The default_value is used for keys not present in the table.

Args:

  • keys: Keys to look up. Can be a tensor of any shape. Must match the table's key_dtype.
  • return_exists: if True, will return a additional Tensor which indicates if keys are existing in the table.
  • name: A name for the operation (optional).

Returns:

A tensor containing the values in the same shape as keys using the table's value type.

  • exists: A bool type Tensor of the same shape as keys which indicates if keys are existing in the table. Only provided if return_exists is True.

remove

View source

remove(
    keys,
    name=None
)

Removes keys and its associated values from the variable.

If a key is not present in the table, it is silently ignored.

Args:

  • keys: Keys to remove. Can be a tensor of any shape. Must match the table's key type.
  • name: A name for the operation (optional).

Returns:

The created Operation.

Raises:

  • TypeError: when keys do not match the table data types.

restrict

View source

restrict(
    num_reserved,
    **kwargs
)

Restrict the size of self, also including features reside in commensal slots, and the policy status. The restriction rule follow the setting in restrict_policy.

Args:

  • num_reserved: int. Number of remaining features after restriction.
  • **kwargs: keyword arguments passing to restrict_policy.apply_restriction.

Returns:

An operation to restrict size of the variable itself.
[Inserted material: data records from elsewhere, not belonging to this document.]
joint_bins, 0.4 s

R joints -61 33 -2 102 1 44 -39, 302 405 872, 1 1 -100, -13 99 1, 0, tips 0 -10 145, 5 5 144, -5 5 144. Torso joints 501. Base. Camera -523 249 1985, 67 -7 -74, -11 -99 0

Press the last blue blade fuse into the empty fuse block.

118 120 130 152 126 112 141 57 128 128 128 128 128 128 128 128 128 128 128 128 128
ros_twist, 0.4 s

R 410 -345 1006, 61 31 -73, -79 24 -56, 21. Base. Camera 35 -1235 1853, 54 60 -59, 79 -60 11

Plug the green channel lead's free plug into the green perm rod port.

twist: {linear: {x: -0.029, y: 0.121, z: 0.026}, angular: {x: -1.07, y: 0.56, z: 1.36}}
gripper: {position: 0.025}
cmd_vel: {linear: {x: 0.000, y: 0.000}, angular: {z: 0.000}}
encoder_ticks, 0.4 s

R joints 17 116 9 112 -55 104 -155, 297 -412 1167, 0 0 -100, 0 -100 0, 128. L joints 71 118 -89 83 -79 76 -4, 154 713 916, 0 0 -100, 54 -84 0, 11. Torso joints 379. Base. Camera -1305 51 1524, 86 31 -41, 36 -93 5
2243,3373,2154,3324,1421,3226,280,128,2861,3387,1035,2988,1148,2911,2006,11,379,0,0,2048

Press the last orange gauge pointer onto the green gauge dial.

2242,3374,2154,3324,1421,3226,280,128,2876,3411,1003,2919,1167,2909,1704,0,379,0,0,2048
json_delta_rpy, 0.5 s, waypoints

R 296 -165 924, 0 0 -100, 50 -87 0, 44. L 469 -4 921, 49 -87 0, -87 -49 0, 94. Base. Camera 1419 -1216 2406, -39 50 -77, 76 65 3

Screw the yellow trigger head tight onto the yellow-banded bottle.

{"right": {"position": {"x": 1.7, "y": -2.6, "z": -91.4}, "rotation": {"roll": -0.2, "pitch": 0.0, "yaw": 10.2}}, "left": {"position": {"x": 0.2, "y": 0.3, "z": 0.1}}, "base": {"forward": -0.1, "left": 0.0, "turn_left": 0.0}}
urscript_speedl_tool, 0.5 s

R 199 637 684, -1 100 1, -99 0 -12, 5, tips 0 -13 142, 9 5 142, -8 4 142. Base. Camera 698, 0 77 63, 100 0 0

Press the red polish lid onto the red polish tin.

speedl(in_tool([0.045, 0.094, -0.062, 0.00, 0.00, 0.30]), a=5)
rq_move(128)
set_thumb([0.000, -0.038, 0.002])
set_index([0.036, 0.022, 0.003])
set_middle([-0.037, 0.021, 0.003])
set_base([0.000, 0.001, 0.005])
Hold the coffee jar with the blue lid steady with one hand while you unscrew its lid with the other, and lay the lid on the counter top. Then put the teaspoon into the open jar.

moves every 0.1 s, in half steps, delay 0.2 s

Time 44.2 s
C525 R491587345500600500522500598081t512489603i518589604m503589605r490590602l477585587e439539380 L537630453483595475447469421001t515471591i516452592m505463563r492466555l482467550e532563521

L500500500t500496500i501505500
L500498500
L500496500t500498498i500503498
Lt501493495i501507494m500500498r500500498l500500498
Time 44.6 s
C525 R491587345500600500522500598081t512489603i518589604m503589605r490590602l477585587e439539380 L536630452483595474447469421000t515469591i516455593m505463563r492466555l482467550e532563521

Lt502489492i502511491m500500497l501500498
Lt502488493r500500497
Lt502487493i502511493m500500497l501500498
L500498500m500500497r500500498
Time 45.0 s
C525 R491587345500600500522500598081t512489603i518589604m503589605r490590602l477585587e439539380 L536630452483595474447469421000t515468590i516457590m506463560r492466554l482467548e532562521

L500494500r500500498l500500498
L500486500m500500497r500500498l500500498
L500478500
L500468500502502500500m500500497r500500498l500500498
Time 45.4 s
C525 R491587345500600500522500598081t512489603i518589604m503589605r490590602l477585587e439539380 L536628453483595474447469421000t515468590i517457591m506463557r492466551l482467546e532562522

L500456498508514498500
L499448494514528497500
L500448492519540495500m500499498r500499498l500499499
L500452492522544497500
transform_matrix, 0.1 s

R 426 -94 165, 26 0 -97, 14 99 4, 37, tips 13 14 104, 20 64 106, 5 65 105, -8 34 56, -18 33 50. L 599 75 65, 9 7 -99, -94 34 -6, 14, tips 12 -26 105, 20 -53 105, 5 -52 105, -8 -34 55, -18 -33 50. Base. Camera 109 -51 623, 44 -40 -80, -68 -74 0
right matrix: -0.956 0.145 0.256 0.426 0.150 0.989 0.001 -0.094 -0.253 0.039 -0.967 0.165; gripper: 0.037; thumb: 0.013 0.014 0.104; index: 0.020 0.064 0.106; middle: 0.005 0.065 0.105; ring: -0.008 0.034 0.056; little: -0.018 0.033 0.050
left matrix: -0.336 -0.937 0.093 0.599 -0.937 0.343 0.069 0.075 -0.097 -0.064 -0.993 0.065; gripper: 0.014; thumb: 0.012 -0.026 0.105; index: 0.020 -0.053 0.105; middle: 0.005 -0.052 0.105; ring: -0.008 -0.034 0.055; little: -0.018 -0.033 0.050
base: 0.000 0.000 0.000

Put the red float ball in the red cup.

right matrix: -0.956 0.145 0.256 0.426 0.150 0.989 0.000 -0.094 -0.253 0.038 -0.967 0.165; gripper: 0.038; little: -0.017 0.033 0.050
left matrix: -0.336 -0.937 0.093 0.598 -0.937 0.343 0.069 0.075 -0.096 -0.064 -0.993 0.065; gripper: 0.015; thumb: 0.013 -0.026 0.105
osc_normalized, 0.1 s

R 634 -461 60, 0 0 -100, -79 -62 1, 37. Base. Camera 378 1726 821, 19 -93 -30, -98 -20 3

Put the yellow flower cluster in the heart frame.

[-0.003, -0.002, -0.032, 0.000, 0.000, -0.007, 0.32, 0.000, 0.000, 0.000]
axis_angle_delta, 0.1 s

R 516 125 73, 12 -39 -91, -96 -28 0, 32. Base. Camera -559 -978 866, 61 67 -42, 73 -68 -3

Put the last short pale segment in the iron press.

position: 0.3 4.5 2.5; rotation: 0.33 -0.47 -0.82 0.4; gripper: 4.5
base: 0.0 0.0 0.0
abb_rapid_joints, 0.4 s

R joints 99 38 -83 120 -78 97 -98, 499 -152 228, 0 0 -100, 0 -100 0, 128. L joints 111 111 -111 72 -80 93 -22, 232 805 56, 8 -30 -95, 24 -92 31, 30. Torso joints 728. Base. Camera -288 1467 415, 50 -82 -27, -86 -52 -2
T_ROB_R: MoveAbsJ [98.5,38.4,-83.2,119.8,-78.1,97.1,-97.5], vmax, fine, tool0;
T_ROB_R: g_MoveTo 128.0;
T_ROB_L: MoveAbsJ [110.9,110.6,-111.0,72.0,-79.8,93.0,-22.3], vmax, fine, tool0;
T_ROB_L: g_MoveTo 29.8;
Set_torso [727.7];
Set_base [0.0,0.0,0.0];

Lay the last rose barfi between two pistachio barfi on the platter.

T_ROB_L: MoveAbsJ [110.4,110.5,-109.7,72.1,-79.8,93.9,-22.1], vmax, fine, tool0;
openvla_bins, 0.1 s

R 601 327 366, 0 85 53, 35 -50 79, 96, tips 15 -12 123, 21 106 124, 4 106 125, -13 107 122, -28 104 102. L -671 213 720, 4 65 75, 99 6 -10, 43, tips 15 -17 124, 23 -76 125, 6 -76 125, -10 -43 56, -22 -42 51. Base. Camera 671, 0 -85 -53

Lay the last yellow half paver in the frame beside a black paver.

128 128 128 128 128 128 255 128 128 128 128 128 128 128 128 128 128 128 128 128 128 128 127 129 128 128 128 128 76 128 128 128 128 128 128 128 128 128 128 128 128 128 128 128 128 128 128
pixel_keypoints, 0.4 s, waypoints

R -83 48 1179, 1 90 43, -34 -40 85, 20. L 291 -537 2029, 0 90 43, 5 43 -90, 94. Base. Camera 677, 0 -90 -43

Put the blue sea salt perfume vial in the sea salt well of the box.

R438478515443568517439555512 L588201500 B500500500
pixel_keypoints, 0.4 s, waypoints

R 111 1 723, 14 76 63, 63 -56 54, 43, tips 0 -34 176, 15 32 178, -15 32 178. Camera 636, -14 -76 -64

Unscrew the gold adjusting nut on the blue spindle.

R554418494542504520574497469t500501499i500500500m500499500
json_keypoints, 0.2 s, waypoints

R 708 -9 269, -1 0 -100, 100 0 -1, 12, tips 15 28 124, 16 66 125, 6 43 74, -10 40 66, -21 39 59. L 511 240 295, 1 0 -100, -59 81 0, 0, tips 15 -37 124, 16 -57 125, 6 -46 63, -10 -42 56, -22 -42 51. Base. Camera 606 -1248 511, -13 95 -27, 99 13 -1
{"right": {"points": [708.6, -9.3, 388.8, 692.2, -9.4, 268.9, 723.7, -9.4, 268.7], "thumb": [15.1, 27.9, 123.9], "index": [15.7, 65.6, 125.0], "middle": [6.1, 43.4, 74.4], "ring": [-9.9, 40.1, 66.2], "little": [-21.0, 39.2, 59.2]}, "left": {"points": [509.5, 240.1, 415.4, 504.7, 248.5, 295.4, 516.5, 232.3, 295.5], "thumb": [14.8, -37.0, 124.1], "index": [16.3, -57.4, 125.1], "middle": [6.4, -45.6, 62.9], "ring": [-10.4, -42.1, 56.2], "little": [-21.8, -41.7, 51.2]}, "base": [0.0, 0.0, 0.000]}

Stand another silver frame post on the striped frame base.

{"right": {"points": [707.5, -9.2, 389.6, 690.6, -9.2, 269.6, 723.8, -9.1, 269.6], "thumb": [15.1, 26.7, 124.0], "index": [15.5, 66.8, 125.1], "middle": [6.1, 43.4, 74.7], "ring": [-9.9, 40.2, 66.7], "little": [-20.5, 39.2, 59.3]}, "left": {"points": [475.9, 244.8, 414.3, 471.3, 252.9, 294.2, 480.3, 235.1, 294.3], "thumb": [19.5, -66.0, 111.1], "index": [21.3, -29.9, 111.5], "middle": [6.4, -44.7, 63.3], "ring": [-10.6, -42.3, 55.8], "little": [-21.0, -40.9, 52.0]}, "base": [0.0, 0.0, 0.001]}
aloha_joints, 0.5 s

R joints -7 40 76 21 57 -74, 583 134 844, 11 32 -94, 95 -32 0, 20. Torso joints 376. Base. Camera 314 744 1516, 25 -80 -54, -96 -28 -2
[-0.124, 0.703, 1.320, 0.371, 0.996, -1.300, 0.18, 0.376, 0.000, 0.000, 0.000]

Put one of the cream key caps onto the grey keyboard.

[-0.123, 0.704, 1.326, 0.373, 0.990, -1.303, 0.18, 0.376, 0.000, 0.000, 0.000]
Return None if the restrict policy is not set.

size

View source

size(
    index=None,
    name=None
)

Compute the number of elements in the index-th table of this Variable.

If index is none, the total size of the Variable wil be return.

Args:

  • index: The index of table (optional)
  • name: A name for the operation (optional).

Returns:

A scalar tensor containing the number of elements in this Variable.

upsert

View source

upsert(
    keys,
    values,
    name=None
)

Insert or Update keys with values.

If key exists already, value will be updated.

Args:

  • keys: Keys to insert. Can be a tensor of any shape. Must match the table's key type.
  • values: Values to be associated with keys.Must be a tensor of arrays with same shape as keys and match the table's value type.
  • name: A name for the operation (optional).

Returns:

The created Operation.

Raises:

  • TypeError: when keys or values doesn't match the table data types.